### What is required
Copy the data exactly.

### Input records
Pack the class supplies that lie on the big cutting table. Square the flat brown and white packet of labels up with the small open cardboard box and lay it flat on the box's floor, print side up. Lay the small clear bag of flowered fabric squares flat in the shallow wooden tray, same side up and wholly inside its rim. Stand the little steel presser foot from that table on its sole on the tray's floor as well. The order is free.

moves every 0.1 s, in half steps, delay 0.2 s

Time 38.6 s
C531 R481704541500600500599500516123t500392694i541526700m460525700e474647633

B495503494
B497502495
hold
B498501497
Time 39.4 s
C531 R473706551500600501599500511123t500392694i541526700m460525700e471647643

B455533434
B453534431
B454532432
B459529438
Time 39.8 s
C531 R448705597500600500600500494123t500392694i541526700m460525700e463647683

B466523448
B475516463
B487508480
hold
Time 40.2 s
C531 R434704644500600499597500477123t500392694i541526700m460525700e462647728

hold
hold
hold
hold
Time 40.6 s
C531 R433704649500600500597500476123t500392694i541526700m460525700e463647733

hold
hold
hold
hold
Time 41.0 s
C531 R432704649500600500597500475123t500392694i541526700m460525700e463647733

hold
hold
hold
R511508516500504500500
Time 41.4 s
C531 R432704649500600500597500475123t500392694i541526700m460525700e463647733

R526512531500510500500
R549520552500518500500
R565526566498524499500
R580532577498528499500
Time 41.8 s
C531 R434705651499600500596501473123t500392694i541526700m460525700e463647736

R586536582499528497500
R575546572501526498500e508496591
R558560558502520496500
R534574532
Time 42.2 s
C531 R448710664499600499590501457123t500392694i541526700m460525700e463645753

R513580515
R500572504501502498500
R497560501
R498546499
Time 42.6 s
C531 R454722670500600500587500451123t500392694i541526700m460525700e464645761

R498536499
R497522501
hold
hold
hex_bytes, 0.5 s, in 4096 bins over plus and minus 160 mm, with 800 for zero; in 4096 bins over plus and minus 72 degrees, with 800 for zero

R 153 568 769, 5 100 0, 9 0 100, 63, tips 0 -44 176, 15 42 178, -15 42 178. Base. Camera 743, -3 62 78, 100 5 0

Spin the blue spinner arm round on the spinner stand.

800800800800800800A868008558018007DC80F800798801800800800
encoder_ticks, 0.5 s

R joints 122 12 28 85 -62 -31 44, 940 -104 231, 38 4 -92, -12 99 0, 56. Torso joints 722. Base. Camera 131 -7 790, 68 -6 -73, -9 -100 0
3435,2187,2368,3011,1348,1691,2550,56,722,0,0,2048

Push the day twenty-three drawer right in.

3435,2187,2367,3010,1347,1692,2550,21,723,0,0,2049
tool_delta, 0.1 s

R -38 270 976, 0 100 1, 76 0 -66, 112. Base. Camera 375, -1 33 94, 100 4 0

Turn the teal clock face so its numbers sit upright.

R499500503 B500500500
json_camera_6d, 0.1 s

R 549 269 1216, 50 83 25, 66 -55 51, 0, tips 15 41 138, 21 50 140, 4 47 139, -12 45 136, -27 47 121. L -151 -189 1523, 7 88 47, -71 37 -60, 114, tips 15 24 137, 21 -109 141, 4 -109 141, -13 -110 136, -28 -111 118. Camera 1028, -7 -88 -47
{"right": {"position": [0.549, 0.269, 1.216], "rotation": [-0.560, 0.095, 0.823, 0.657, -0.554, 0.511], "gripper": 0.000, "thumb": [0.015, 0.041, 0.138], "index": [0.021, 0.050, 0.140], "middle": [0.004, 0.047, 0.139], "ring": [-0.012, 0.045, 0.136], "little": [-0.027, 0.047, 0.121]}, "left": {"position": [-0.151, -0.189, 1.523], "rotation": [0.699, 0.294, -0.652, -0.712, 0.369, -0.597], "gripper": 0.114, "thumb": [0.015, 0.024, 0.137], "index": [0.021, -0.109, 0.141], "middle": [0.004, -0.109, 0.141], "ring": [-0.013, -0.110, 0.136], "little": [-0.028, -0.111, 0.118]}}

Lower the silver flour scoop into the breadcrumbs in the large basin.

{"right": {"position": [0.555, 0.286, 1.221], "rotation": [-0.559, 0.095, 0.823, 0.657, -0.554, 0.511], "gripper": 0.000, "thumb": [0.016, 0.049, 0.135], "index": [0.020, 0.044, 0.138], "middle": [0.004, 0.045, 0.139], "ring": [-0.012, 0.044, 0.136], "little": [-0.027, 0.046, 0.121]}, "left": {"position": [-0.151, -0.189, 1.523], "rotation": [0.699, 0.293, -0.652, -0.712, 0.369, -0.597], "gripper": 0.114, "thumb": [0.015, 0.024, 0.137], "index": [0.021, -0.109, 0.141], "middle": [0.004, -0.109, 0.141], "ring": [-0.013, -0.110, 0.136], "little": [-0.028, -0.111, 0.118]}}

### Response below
Pack the class supplies that lie on the big cutting table. Square the flat brown and white packet of labels up with the small open cardboard box and lay it flat on the box's floor, print side up. Lay the small clear bag of flowered fabric squares flat in the shallow wooden tray, same side up and wholly inside its rim. Stand the little steel presser foot from that table on its sole on the tray's floor as well. The order is free.

moves every 0.1 s, in half steps, delay 0.2 s

Time 38.6 s
C531 R481704541500600500599500516123t500392694i541526700m460525700e474647633

B495503494
B497502495
hold
B498501497
Time 39.4 s
C531 R473706551500600501599500511123t500392694i541526700m460525700e471647643

B455533434
B453534431
B454532432
B459529438
Time 39.8 s
C531 R448705597500600500600500494123t500392694i541526700m460525700e463647683

B466523448
B475516463
B487508480
hold
Time 40.2 s
C531 R434704644500600499597500477123t500392694i541526700m460525700e462647728

hold
hold
hold
hold
Time 40.6 s
C531 R433704649500600500597500476123t500392694i541526700m460525700e463647733

hold
hold
hold
hold
Time 41.0 s
C531 R432704649500600500597500475123t500392694i541526700m460525700e463647733

hold
hold
hold
R511508516500504500500
Time 41.4 s
C531 R432704649500600500597500475123t500392694i541526700m460525700e463647733

R526512531500510500500
R549520552500518500500
R565526566498524499500
R580532577498528499500
Time 41.8 s
C531 R434705651499600500596501473123t500392694i541526700m460525700e463647736

R586536582499528497500
R575546572501526498500e508496591
R558560558502520496500
R534574532
Time 42.2 s
C531 R448710664499600499590501457123t500392694i541526700m460525700e463645753

R513580515
R500572504501502498500
R497560501
R498546499
Time 42.6 s
C531 R454722670500600500587500451123t500392694i541526700m460525700e464645761

R498536499
R497522501
hold
hold
hex_bytes, 0.5 s, in 4096 bins over plus and minus 160 mm, with 800 for zero; in 4096 bins over plus and minus 72 degrees, with 800 for zero

R 153 568 769, 5 100 0, 9 0 100, 63, tips 0 -44 176, 15 42 178, -15 42 178. Base. Camera 743, -3 62 78, 100 5 0

Spin the blue spinner arm round on the spinner stand.

800800800800800800A868008558018007DC80F800798801800800800
encoder_ticks, 0.5 s

R joints 122 12 28 85 -62 -31 44, 940 -104 231, 38 4 -92, -12 99 0, 56. Torso joints 722. Base. Camera 131 -7 790, 68 -6 -73, -9 -100 0
3435,2187,2368,3011,1348,1691,2550,56,722,0,0,2048

Push the day twenty-three drawer right in.

3435,2187,2367,3010,1347,1692,2550,21,723,0,0,2049
tool_delta, 0.1 s

R -38 270 976, 0 100 1, 76 0 -66, 112. Base. Camera 375, -1 33 94, 100 4 0

Turn the teal clock face so its numbers sit upright.

R499500503 B500500500
json_camera_6d, 0.1 s

R 549 269 1216, 50 83 25, 66 -55 51, 0, tips 15 41 138, 21 50 140, 4 47 139, -12 45 136, -27 47 121. L -151 -189 1523, 7 88 47, -71 37 -60, 114, tips 15 24 137, 21 -109 141, 4 -109 141, -13 -110 136, -28 -111 118. Camera 1028, -7 -88 -47
{"right": {"position": [0.549, 0.269, 1.216], "rotation": [-0.560, 0.095, 0.823, 0.657, -0.554, 0.511], "gripper": 0.000, "thumb": [0.015, 0.041, 0.138], "index": [0.021, 0.050, 0.140], "middle": [0.004, 0.047, 0.139], "ring": [-0.012, 0.045, 0.136], "little": [-0.027, 0.047, 0.121]}, "left": {"position": [-0.151, -0.189, 1.523], "rotation": [0.699, 0.294, -0.652, -0.712, 0.369, -0.597], "gripper": 0.114, "thumb": [0.015, 0.024, 0.137], "index": [0.021, -0.109, 0.141], "middle": [0.004, -0.109, 0.141], "ring": [-0.013, -0.110, 0.136], "little": [-0.028, -0.111, 0.118]}}

Lower the silver flour scoop into the breadcrumbs in the large basin.

{"right": {"position": [0.555, 0.286, 1.221], "rotation": [-0.559, 0.095, 0.823, 0.657, -0.554, 0.511], "gripper": 0.000, "thumb": [0.016, 0.049, 0.135], "index": [0.020, 0.044, 0.138], "middle": [0.004, 0.045, 0.139], "ring": [-0.012, 0.044, 0.136], "little": [-0.027, 0.046, 0.121]}, "left": {"position": [-0.151, -0.189, 1.523], "rotation": [0.699, 0.293, -0.652, -0.712, 0.369, -0.597], "gripper": 0.114, "thumb": [0.015, 0.024, 0.137], "index": [0.021, -0.109, 0.141], "middle": [0.004, -0.109, 0.141], "ring": [-0.013, -0.110, 0.136], "little": [-0.028, -0.111, 0.118]}}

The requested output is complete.